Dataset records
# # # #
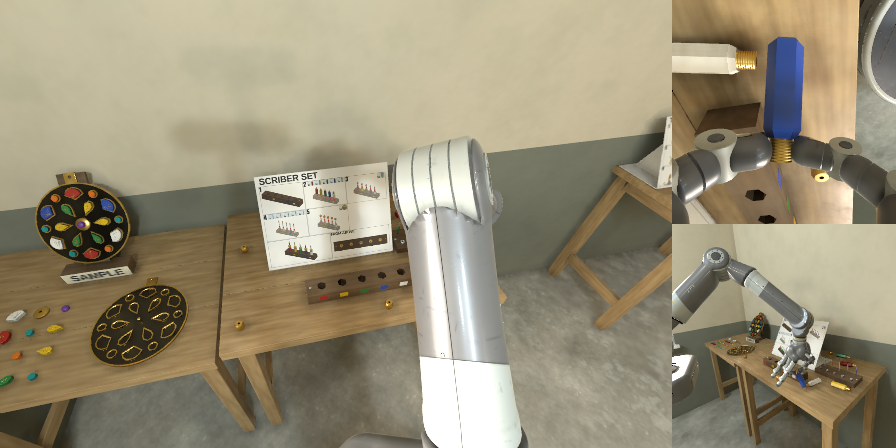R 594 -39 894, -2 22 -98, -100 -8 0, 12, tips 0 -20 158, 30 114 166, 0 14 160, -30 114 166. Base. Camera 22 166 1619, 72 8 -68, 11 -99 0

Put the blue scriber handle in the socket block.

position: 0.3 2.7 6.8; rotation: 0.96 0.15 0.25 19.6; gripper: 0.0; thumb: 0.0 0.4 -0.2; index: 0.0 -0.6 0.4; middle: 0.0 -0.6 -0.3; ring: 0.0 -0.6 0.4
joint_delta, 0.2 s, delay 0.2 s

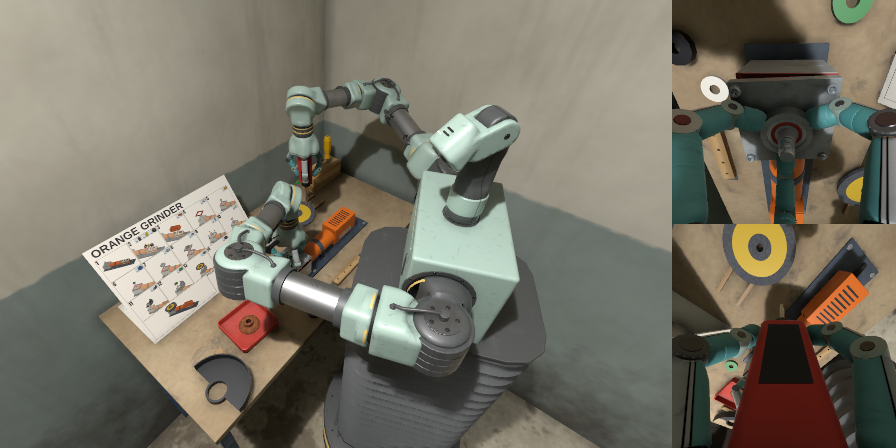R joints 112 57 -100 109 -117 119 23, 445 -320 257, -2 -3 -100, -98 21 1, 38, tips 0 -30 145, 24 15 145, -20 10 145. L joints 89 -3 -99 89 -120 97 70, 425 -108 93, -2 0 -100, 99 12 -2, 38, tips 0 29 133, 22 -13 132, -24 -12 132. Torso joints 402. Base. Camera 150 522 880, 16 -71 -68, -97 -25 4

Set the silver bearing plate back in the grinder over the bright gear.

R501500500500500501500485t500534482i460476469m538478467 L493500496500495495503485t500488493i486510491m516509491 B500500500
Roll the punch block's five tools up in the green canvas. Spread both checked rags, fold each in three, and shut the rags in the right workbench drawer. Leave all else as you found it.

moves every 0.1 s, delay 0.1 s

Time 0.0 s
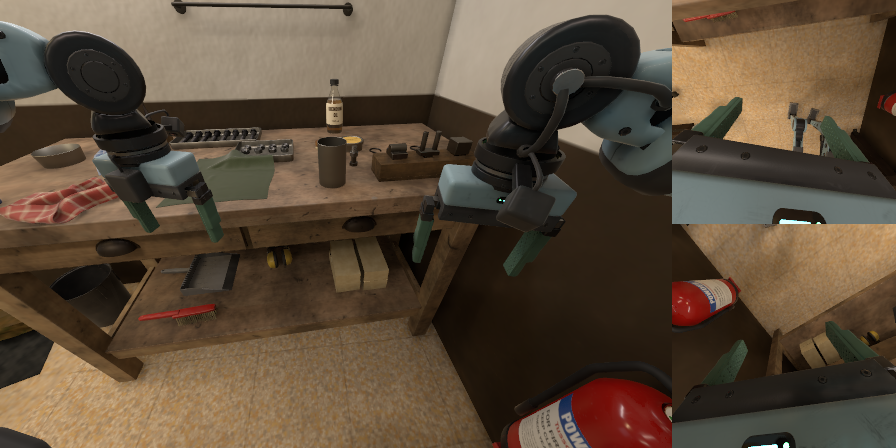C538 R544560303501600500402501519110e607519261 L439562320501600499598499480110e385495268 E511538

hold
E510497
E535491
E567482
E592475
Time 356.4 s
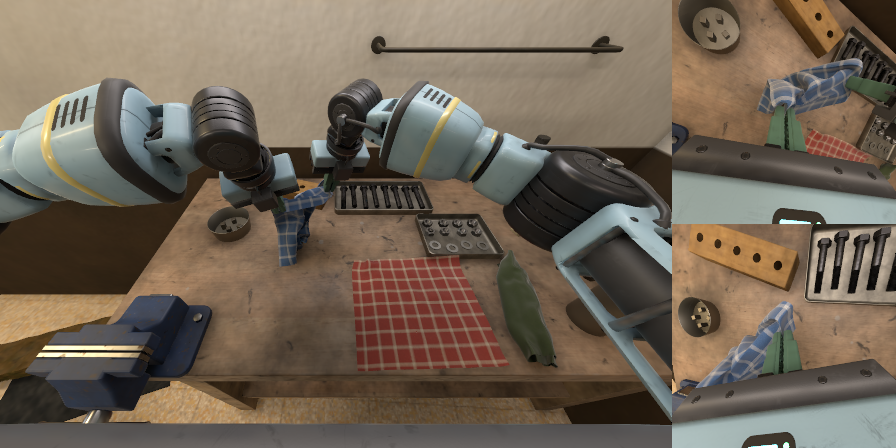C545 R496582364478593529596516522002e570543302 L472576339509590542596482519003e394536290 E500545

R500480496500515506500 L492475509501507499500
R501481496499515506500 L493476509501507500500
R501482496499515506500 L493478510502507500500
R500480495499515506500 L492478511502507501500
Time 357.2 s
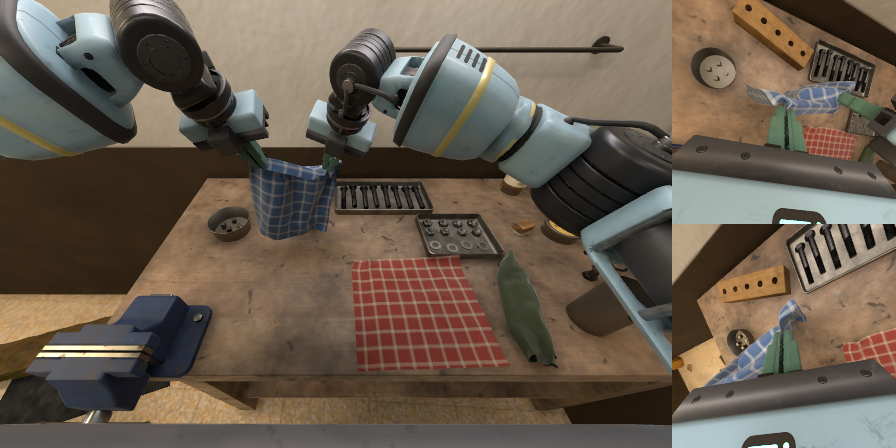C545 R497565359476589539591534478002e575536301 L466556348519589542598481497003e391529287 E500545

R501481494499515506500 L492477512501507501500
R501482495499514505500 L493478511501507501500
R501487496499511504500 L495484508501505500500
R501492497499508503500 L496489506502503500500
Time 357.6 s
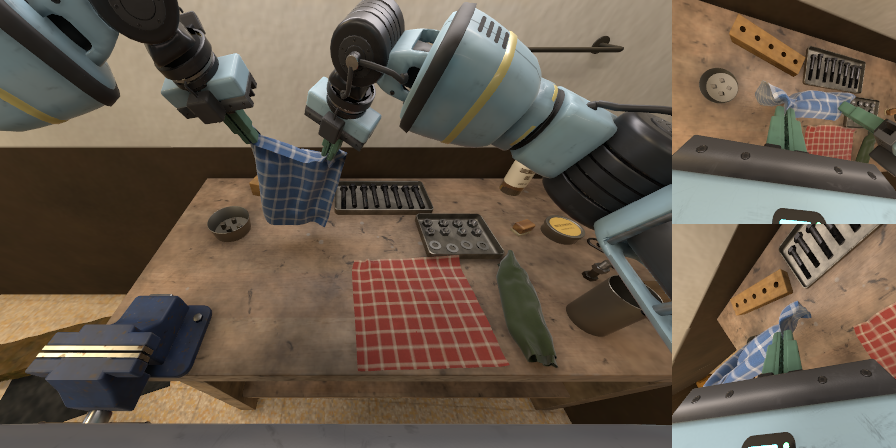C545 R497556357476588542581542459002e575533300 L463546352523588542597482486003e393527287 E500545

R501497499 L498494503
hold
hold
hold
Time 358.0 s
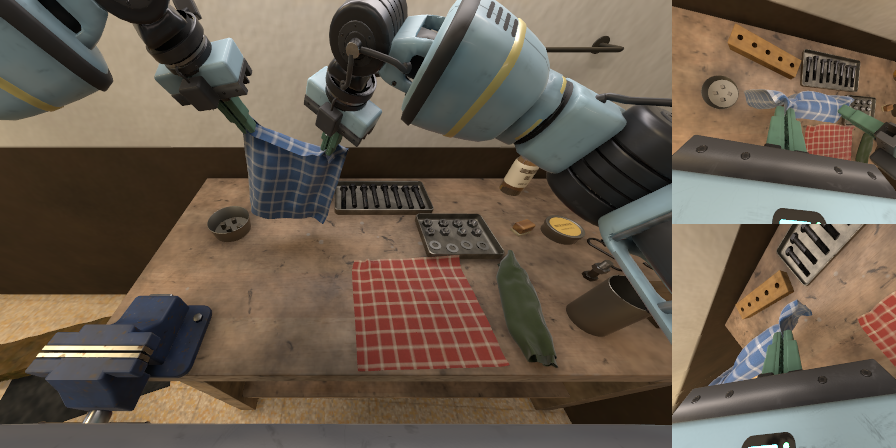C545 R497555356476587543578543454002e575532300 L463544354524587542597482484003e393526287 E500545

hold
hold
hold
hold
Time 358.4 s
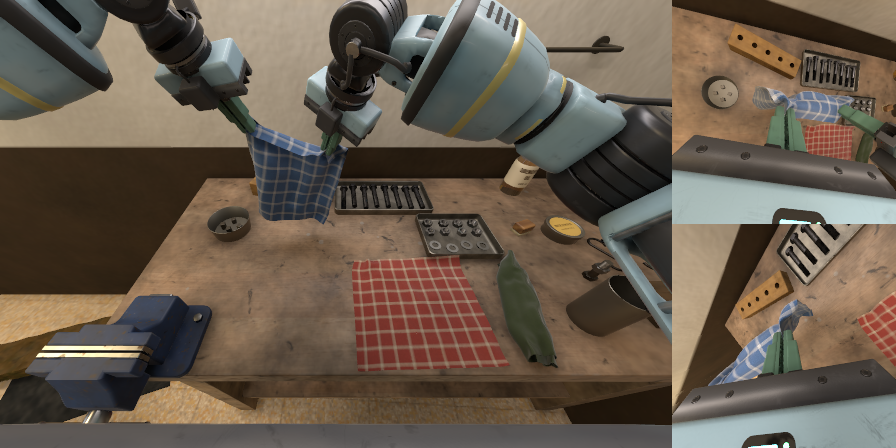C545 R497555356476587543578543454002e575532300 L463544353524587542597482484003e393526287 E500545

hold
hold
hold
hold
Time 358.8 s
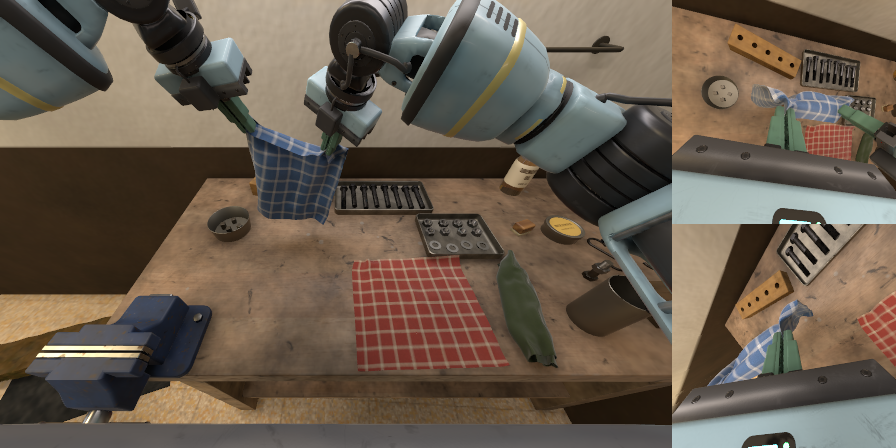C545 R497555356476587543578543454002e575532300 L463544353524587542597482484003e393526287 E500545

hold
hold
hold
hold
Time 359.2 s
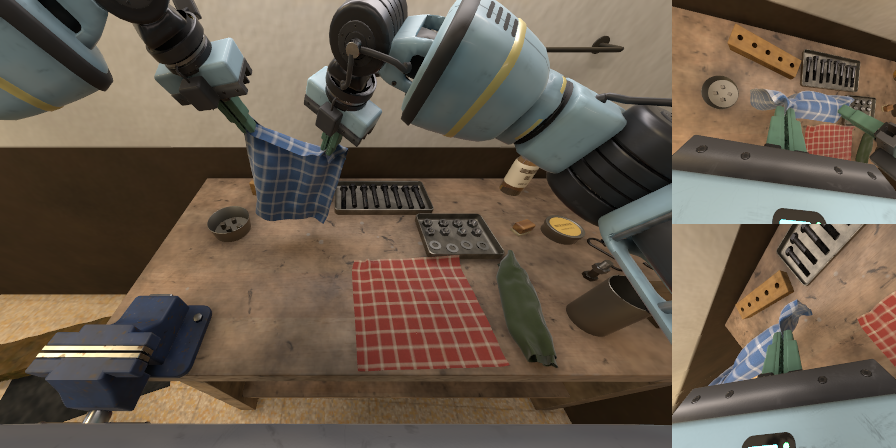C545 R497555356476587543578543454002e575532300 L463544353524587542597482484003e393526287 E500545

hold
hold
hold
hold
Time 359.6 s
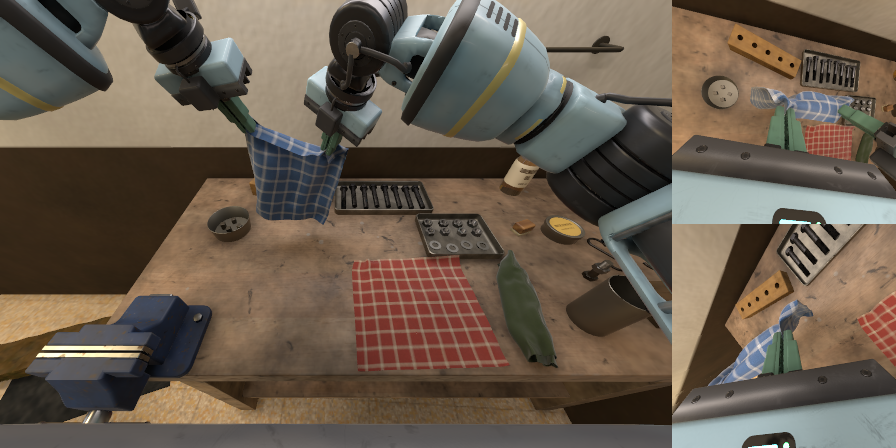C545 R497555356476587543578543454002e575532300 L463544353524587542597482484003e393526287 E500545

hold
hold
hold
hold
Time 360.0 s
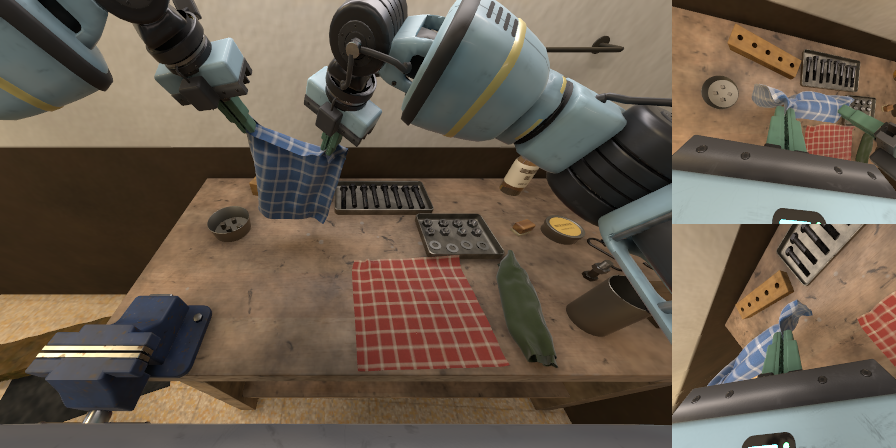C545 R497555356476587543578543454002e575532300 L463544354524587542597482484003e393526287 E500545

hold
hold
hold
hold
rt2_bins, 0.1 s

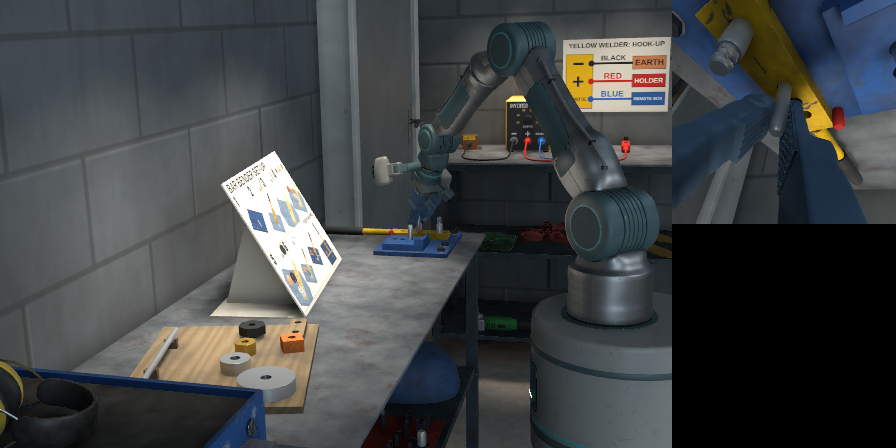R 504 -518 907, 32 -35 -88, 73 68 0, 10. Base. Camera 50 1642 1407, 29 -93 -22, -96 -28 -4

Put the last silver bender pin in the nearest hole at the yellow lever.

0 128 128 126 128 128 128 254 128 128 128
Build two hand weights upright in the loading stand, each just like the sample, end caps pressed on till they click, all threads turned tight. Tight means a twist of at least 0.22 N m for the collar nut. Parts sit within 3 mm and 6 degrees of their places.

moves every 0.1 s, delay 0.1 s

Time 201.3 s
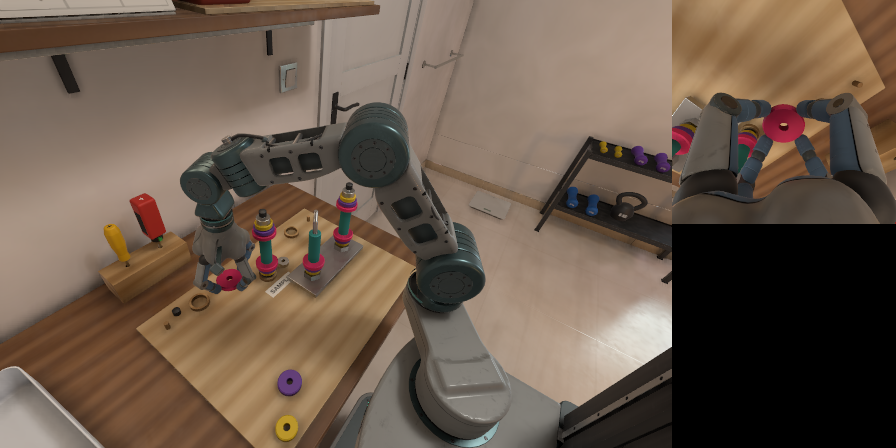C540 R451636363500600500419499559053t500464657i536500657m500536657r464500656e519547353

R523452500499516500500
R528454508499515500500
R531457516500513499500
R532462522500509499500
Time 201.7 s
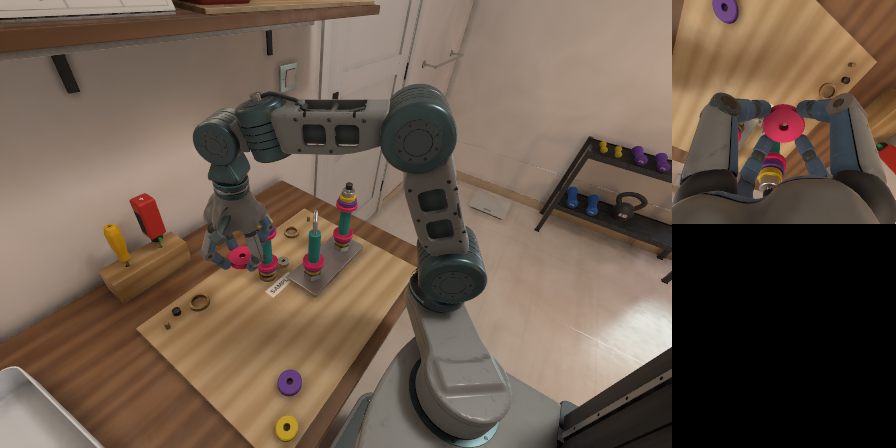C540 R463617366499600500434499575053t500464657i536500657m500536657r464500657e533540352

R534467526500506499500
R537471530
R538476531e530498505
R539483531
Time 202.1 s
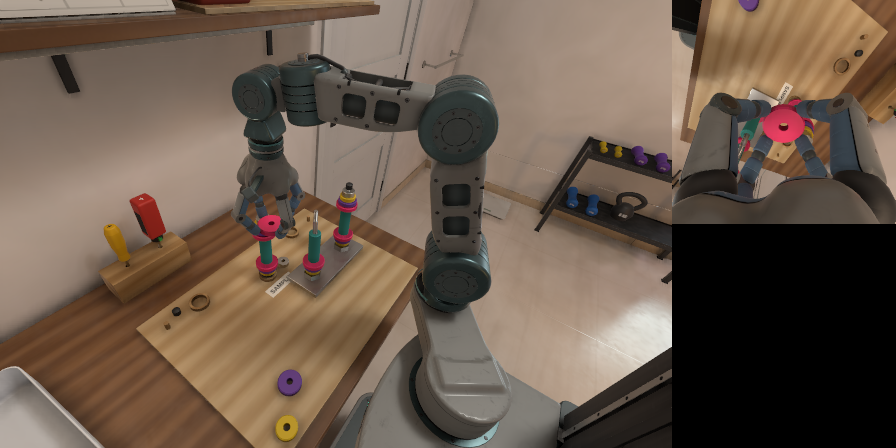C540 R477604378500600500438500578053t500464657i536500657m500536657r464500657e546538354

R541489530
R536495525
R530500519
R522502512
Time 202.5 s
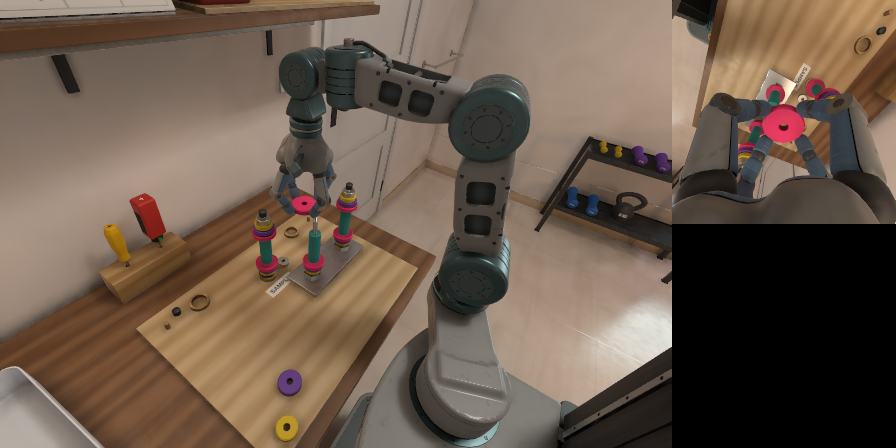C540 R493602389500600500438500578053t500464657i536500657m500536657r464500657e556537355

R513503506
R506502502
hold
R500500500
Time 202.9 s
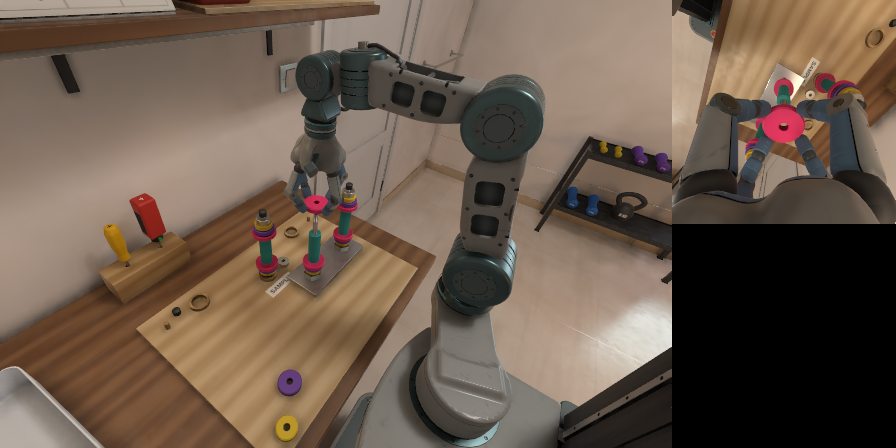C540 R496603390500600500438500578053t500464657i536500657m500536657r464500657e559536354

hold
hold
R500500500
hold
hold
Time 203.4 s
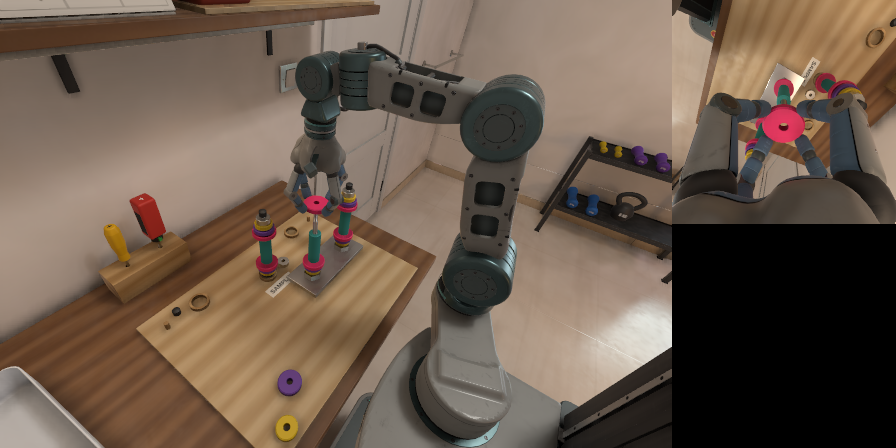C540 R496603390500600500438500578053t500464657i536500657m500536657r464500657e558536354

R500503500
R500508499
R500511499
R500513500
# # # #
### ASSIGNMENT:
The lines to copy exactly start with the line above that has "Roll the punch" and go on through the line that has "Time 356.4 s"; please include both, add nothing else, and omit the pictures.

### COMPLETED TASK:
Roll the punch block's five tools up in the green canvas. Spread both checked rags, fold each in three, and shut the rags in the right workbench drawer. Leave all else as you found it.

moves every 0.1 s, delay 0.1 s

Time 0.0 s
C538 R544560303501600500402501519110e607519261 L439562320501600499598499480110e385495268 E511538

hold
E510497
E535491
E567482
E592475
Time 356.4 s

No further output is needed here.